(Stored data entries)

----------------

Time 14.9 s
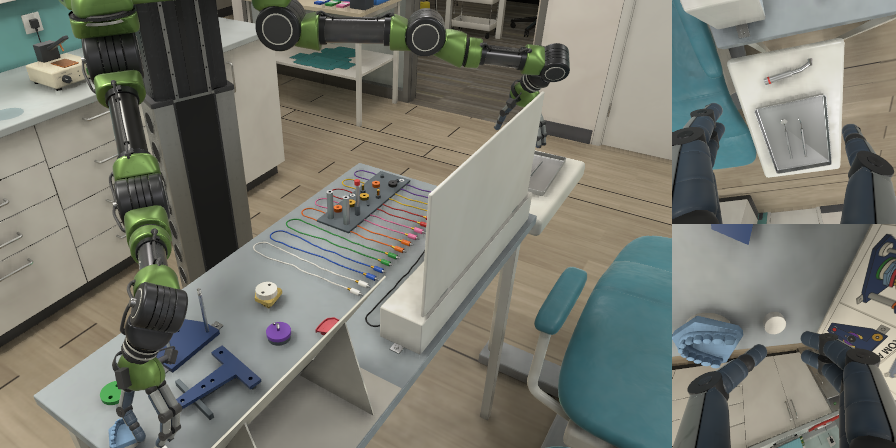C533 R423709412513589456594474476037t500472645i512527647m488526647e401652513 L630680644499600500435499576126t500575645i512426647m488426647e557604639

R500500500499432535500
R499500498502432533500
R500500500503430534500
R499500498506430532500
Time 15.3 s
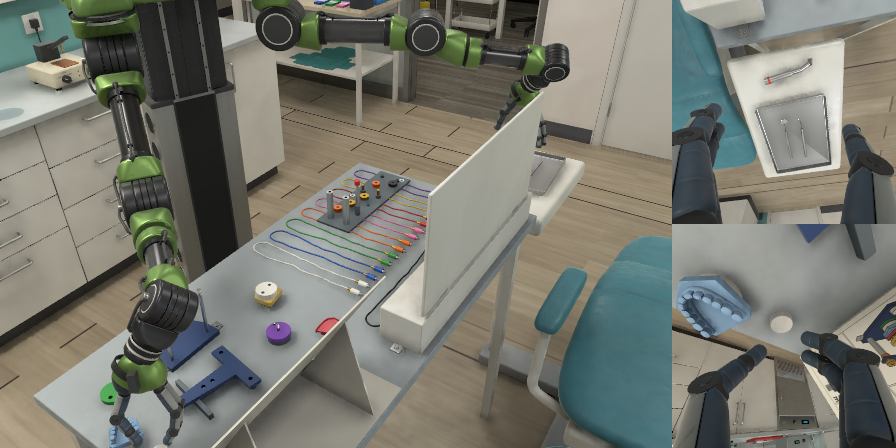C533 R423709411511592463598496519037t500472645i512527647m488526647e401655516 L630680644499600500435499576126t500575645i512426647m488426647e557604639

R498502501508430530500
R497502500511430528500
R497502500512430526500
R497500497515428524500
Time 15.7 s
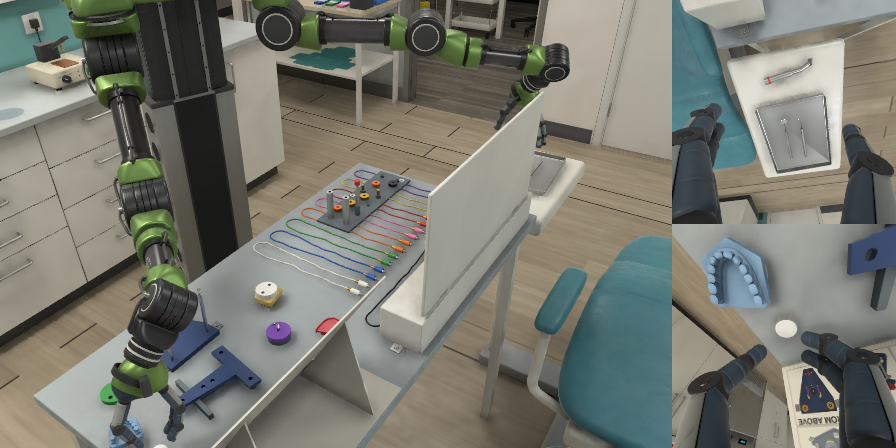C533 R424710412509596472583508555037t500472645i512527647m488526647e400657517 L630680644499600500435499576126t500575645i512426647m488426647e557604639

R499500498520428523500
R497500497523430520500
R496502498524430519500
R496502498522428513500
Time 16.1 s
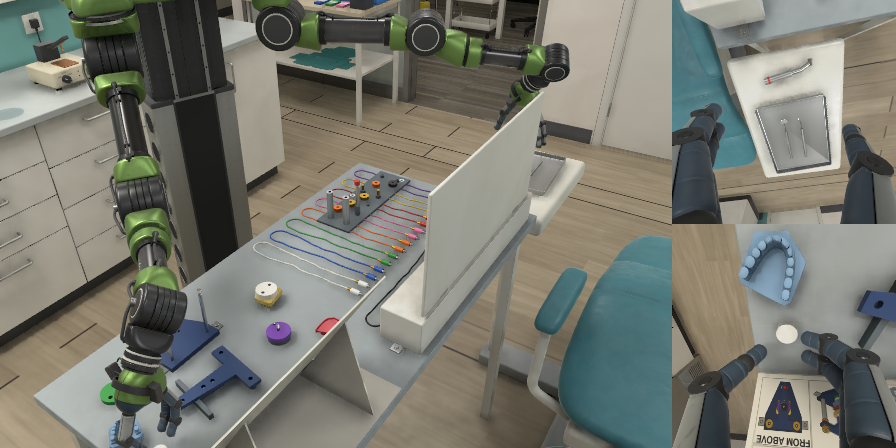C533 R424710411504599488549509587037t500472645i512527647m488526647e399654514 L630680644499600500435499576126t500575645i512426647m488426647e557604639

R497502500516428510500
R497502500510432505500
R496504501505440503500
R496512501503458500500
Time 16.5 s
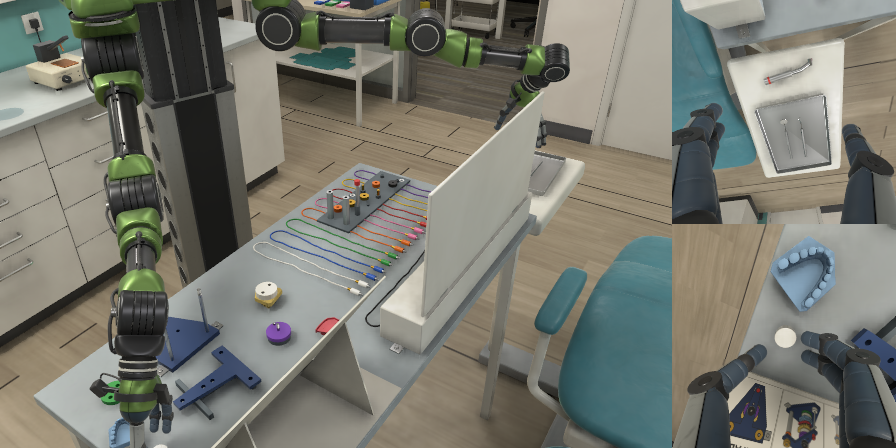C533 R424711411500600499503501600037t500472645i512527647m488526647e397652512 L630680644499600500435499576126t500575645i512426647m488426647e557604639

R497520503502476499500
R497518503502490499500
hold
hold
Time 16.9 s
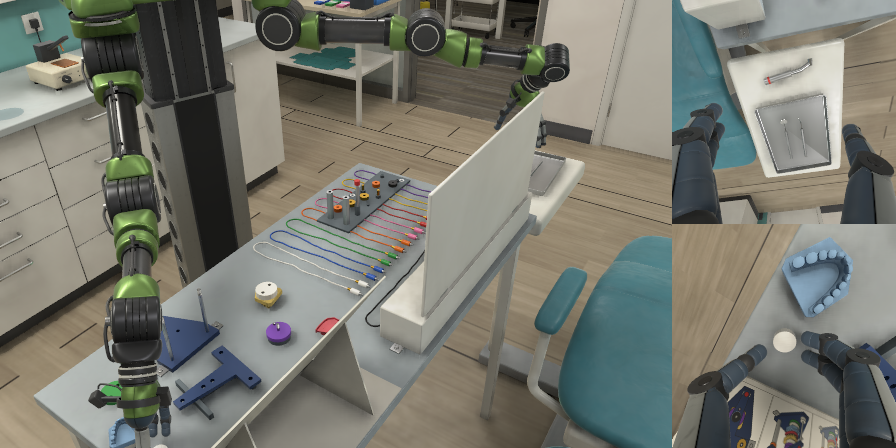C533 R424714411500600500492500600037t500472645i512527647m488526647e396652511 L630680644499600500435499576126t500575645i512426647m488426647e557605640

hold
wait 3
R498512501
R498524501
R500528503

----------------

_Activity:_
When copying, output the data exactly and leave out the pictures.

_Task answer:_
Time 14.9 s
C533 R423709412513589456594474476037t500472645i512527647m488526647e401652513 L630680644499600500435499576126t500575645i512426647m488426647e557604639

R500500500499432535500
R499500498502432533500
R500500500503430534500
R499500498506430532500
Time 15.3 s
C533 R423709411511592463598496519037t500472645i512527647m488526647e401655516 L630680644499600500435499576126t500575645i512426647m488426647e557604639

R498502501508430530500
R497502500511430528500
R497502500512430526500
R497500497515428524500
Time 15.7 s
C533 R424710412509596472583508555037t500472645i512527647m488526647e400657517 L630680644499600500435499576126t500575645i512426647m488426647e557604639

R499500498520428523500
R497500497523430520500
R496502498524430519500
R496502498522428513500
Time 16.1 s
C533 R424710411504599488549509587037t500472645i512527647m488526647e399654514 L630680644499600500435499576126t500575645i512426647m488426647e557604639

R497502500516428510500
R497502500510432505500
R496504501505440503500
R496512501503458500500
Time 16.5 s
C533 R424711411500600499503501600037t500472645i512527647m488526647e397652512 L630680644499600500435499576126t500575645i512426647m488426647e557604639

R497520503502476499500
R497518503502490499500
hold
hold
Time 16.9 s
C533 R424714411500600500492500600037t500472645i512527647m488526647e396652511 L630680644499600500435499576126t500575645i512426647m488426647e557605640

hold
wait 3
R498512501
R498524501
R500528503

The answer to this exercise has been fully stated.